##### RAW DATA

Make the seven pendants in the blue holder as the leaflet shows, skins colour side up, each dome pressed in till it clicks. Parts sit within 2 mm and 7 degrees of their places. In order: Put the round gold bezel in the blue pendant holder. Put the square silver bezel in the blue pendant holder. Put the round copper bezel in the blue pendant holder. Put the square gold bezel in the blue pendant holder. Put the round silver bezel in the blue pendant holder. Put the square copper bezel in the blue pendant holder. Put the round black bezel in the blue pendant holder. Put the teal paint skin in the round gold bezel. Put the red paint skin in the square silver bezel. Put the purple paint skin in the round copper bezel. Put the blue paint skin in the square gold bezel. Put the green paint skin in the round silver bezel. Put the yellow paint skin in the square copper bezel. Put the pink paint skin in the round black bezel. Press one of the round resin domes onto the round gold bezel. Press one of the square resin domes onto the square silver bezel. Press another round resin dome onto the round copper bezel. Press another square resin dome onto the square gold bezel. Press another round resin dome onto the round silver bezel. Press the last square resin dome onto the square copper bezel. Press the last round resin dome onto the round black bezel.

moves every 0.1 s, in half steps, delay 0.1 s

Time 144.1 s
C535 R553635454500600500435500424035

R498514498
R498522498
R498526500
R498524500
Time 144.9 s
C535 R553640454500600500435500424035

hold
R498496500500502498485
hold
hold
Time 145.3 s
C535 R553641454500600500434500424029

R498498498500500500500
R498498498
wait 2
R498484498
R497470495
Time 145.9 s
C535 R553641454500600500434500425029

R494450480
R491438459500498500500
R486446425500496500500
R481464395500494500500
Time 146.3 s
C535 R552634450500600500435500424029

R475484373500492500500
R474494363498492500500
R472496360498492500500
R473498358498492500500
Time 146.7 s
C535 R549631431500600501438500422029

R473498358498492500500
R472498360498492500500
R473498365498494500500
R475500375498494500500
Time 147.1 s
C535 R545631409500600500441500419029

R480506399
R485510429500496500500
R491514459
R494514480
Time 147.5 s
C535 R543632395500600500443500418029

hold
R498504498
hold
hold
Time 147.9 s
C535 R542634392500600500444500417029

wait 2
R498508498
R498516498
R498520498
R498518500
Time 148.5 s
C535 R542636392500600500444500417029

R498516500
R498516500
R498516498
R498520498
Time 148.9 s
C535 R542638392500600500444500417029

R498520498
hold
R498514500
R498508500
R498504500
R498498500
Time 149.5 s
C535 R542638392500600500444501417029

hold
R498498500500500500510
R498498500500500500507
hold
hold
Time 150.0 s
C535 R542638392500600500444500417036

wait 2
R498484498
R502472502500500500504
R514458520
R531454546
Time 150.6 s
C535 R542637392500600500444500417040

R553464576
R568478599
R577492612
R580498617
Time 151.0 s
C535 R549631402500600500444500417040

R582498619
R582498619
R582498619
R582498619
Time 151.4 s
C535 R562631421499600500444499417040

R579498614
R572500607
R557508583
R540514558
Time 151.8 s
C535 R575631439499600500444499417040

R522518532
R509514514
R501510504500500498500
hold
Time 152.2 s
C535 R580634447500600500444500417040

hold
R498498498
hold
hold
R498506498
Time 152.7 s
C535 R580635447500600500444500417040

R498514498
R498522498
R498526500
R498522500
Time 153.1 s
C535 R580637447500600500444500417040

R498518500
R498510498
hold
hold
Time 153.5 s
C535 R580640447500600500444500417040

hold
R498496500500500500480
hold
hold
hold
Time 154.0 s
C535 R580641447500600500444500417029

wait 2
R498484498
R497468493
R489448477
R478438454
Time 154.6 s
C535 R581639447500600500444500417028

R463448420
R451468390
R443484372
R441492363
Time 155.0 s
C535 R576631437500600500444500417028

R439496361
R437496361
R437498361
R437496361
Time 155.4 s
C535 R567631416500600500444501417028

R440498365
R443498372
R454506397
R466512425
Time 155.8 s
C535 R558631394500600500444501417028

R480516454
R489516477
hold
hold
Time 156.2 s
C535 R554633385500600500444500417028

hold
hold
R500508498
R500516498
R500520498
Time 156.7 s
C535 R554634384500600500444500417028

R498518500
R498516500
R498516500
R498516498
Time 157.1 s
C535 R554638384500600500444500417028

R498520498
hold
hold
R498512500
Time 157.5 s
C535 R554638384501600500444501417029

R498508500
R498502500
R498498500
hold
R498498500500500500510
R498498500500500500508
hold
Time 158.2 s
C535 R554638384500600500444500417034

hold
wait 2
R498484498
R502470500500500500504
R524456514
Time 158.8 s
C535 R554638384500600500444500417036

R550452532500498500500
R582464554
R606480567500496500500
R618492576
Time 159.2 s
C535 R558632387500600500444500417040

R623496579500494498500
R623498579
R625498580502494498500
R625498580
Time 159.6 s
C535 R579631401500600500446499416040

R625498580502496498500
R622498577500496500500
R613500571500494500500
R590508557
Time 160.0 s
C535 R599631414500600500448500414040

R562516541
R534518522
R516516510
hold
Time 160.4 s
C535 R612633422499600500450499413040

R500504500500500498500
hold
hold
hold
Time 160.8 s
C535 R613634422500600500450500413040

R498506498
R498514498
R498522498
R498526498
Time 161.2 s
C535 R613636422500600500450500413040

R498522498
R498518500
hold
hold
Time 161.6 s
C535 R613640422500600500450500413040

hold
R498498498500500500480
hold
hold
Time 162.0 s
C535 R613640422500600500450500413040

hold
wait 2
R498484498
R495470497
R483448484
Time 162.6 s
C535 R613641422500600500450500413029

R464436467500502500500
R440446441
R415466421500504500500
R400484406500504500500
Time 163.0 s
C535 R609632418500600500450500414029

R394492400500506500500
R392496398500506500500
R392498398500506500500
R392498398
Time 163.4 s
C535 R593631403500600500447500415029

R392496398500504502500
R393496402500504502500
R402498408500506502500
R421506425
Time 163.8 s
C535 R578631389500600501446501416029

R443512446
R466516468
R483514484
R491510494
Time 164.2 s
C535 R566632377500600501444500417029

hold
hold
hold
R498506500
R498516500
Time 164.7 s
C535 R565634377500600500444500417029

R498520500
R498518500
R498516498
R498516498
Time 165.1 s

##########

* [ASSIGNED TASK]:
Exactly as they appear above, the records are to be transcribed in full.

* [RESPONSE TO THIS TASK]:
Make the seven pendants in the blue holder as the leaflet shows, skins colour side up, each dome pressed in till it clicks. Parts sit within 2 mm and 7 degrees of their places. In order: Put the round gold bezel in the blue pendant holder. Put the square silver bezel in the blue pendant holder. Put the round copper bezel in the blue pendant holder. Put the square gold bezel in the blue pendant holder. Put the round silver bezel in the blue pendant holder. Put the square copper bezel in the blue pendant holder. Put the round black bezel in the blue pendant holder. Put the teal paint skin in the round gold bezel. Put the red paint skin in the square silver bezel. Put the purple paint skin in the round copper bezel. Put the blue paint skin in the square gold bezel. Put the green paint skin in the round silver bezel. Put the yellow paint skin in the square copper bezel. Put the pink paint skin in the round black bezel. Press one of the round resin domes onto the round gold bezel. Press one of the square resin domes onto the square silver bezel. Press another round resin dome onto the round copper bezel. Press another square resin dome onto the square gold bezel. Press another round resin dome onto the round silver bezel. Press the last square resin dome onto the square copper bezel. Press the last round resin dome onto the round black bezel.

moves every 0.1 s, in half steps, delay 0.1 s

Time 144.1 s
C535 R553635454500600500435500424035

R498514498
R498522498
R498526500
R498524500
Time 144.9 s
C535 R553640454500600500435500424035

hold
R498496500500502498485
hold
hold
Time 145.3 s
C535 R553641454500600500434500424029

R498498498500500500500
R498498498
wait 2
R498484498
R497470495
Time 145.9 s
C535 R553641454500600500434500425029

R494450480
R491438459500498500500
R486446425500496500500
R481464395500494500500
Time 146.3 s
C535 R552634450500600500435500424029

R475484373500492500500
R474494363498492500500
R472496360498492500500
R473498358498492500500
Time 146.7 s
C535 R549631431500600501438500422029

R473498358498492500500
R472498360498492500500
R473498365498494500500
R475500375498494500500
Time 147.1 s
C535 R545631409500600500441500419029

R480506399
R485510429500496500500
R491514459
R494514480
Time 147.5 s
C535 R543632395500600500443500418029

hold
R498504498
hold
hold
Time 147.9 s
C535 R542634392500600500444500417029

wait 2
R498508498
R498516498
R498520498
R498518500
Time 148.5 s
C535 R542636392500600500444500417029

R498516500
R498516500
R498516498
R498520498
Time 148.9 s
C535 R542638392500600500444500417029

R498520498
hold
R498514500
R498508500
R498504500
R498498500
Time 149.5 s
C535 R542638392500600500444501417029

hold
R498498500500500500510
R498498500500500500507
hold
hold
Time 150.0 s
C535 R542638392500600500444500417036

wait 2
R498484498
R502472502500500500504
R514458520
R531454546
Time 150.6 s
C535 R542637392500600500444500417040

R553464576
R568478599
R577492612
R580498617
Time 151.0 s
C535 R549631402500600500444500417040

R582498619
R582498619
R582498619
R582498619
Time 151.4 s
C535 R562631421499600500444499417040

R579498614
R572500607
R557508583
R540514558
Time 151.8 s
C535 R575631439499600500444499417040

R522518532
R509514514
R501510504500500498500
hold
Time 152.2 s
C535 R580634447500600500444500417040

hold
R498498498
hold
hold
R498506498
Time 152.7 s
C535 R580635447500600500444500417040

R498514498
R498522498
R498526500
R498522500
Time 153.1 s
C535 R580637447500600500444500417040

R498518500
R498510498
hold
hold
Time 153.5 s
C535 R580640447500600500444500417040

hold
R498496500500500500480
hold
hold
hold
Time 154.0 s
C535 R580641447500600500444500417029

wait 2
R498484498
R497468493
R489448477
R478438454
Time 154.6 s
C535 R581639447500600500444500417028

R463448420
R451468390
R443484372
R441492363
Time 155.0 s
C535 R576631437500600500444500417028

R439496361
R437496361
R437498361
R437496361
Time 155.4 s
C535 R567631416500600500444501417028

R440498365
R443498372
R454506397
R466512425
Time 155.8 s
C535 R558631394500600500444501417028

R480516454
R489516477
hold
hold
Time 156.2 s
C535 R554633385500600500444500417028

hold
hold
R500508498
R500516498
R500520498
Time 156.7 s
C535 R554634384500600500444500417028

R498518500
R498516500
R498516500
R498516498
Time 157.1 s
C535 R554638384500600500444500417028

R498520498
hold
hold
R498512500
Time 157.5 s
C535 R554638384501600500444501417029

R498508500
R498502500
R498498500
hold
R498498500500500500510
R498498500500500500508
hold
Time 158.2 s
C535 R554638384500600500444500417034

hold
wait 2
R498484498
R502470500500500500504
R524456514
Time 158.8 s
C535 R554638384500600500444500417036

R550452532500498500500
R582464554
R606480567500496500500
R618492576
Time 159.2 s
C535 R558632387500600500444500417040

R623496579500494498500
R623498579
R625498580502494498500
R625498580
Time 159.6 s
C535 R579631401500600500446499416040

R625498580502496498500
R622498577500496500500
R613500571500494500500
R590508557
Time 160.0 s
C535 R599631414500600500448500414040

R562516541
R534518522
R516516510
hold
Time 160.4 s
C535 R612633422499600500450499413040

R500504500500500498500
hold
hold
hold
Time 160.8 s
C535 R613634422500600500450500413040

R498506498
R498514498
R498522498
R498526498
Time 161.2 s
C535 R613636422500600500450500413040

R498522498
R498518500
hold
hold
Time 161.6 s
C535 R613640422500600500450500413040

hold
R498498498500500500480
hold
hold
Time 162.0 s
C535 R613640422500600500450500413040

hold
wait 2
R498484498
R495470497
R483448484
Time 162.6 s
C535 R613641422500600500450500413029

R464436467500502500500
R440446441
R415466421500504500500
R400484406500504500500
Time 163.0 s
C535 R609632418500600500450500414029

R394492400500506500500
R392496398500506500500
R392498398500506500500
R392498398
Time 163.4 s
C535 R593631403500600500447500415029

R392496398500504502500
R393496402500504502500
R402498408500506502500
R421506425
Time 163.8 s
C535 R578631389500600501446501416029

R443512446
R466516468
R483514484
R491510494
Time 164.2 s
C535 R566632377500600501444500417029

hold
hold
hold
R498506500
R498516500
Time 164.7 s
C535 R565634377500600500444500417029

R498520500
R498518500
R498516498
R498516498
Time 165.1 s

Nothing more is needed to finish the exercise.